Eigenanalysis and non-modal analysis of collocated discontinuous Galerkin discretizations with the summation-by-parts property

Guided by the von Neumann and non-modal analyses, we investigate the dispersion and diffusion properties of collocated discontinuous Galerkin methods with the summation-by-parts property coupled with the simultaneous approximation technique. We use the linear advection and linear advection-diffusion equations as model problems. The analysis is carried out by varying the order of the spatial discretization, the Peclet number, and looking at the effect of the upwind term.

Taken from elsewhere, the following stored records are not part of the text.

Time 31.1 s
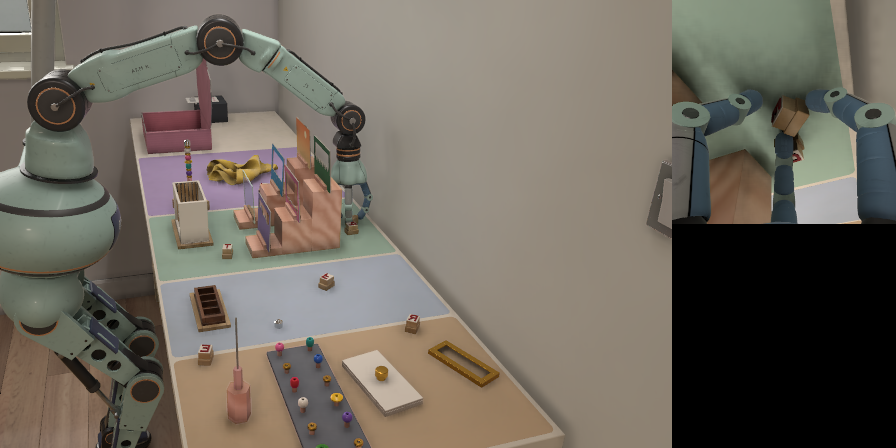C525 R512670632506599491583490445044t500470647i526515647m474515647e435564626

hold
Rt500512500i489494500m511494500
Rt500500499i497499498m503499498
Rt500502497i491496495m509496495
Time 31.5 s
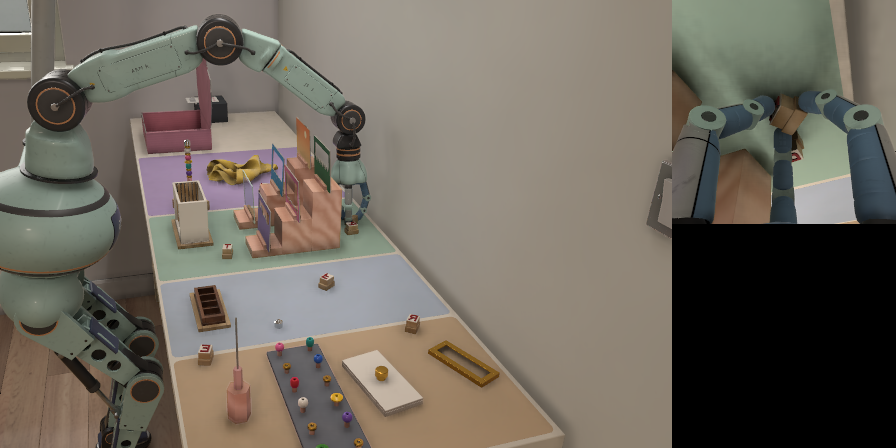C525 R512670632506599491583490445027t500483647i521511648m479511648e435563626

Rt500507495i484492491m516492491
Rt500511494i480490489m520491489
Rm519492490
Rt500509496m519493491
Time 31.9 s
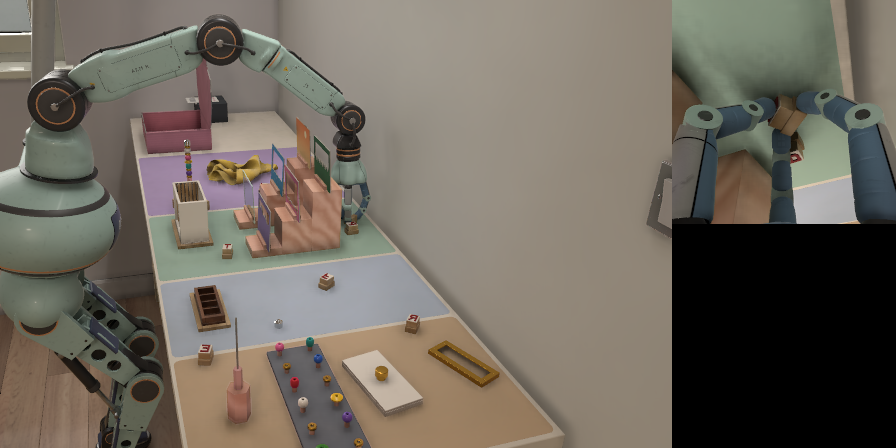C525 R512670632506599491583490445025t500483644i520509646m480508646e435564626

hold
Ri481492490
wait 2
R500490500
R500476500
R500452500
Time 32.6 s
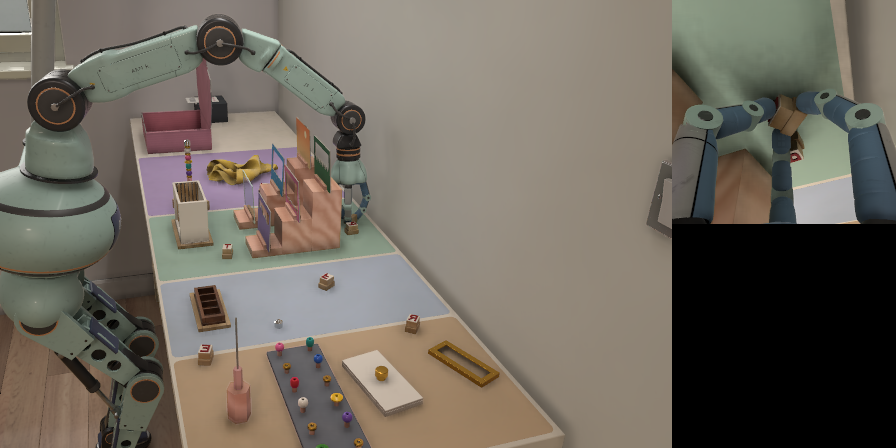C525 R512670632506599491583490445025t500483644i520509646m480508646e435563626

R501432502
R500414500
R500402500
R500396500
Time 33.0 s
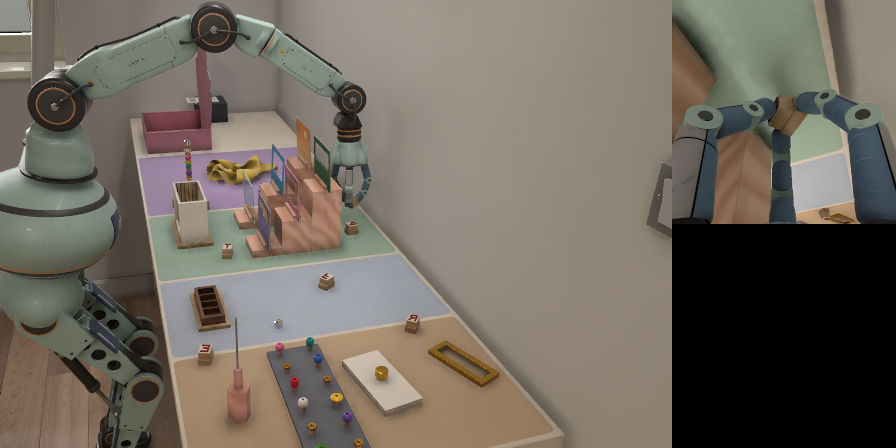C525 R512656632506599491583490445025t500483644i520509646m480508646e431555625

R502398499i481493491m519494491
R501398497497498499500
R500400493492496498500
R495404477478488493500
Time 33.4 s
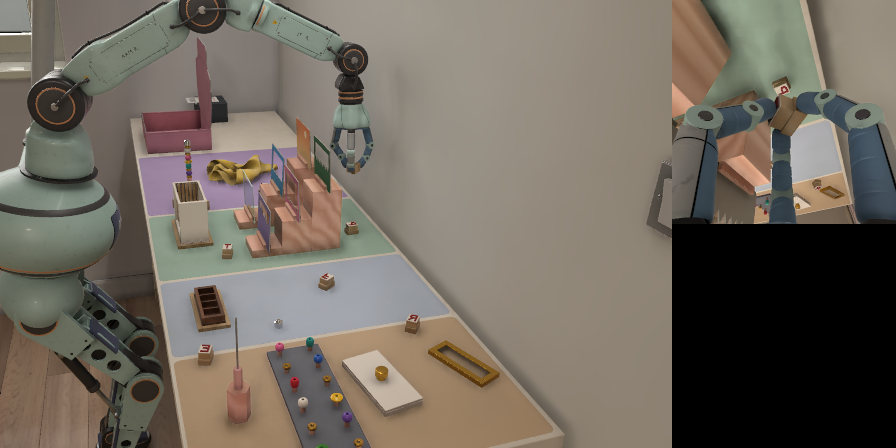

The eigenanalysis is verified to provide insights into the numerical errors based on the behavior of the primary mode. The dispersion and diffusion errors associated with the spatial discretization are shown to behave according to the primary-or physical-mode in the range of low wavenumbers. In this context, the discretization of the model problems is verified to be stable for all flow regimes and independent of the solution polynomial degree. The effect of the upwind term shows that its effect decreases by increasing the accuracy of the discretization. Further, two analyses that includes all modes are used to get better insights into the diffusion and robustness of the scheme. From the non-modal analysis, the short-term diffusion is computed for different flow regimes and solution polynomial degrees. The energy decay or long-term diffusion based on all eigenmodes based on the eigenmodes matrix is analyzed for t > 0 and different spatial discretizations. The results are validated against under-resolved turbulence simulations of the Taylor-Green vortex at two Reynolds numbers, i.e. , Re = 100 and 1600, and a Mach number Ma = 0.1, and the decaying of compressible homogeneous isotropic turbulence at a Reynolds number based on the Taylor microscale of Re-lambda = 100 and a turbulent Mach number of Ma(t )= 0.6.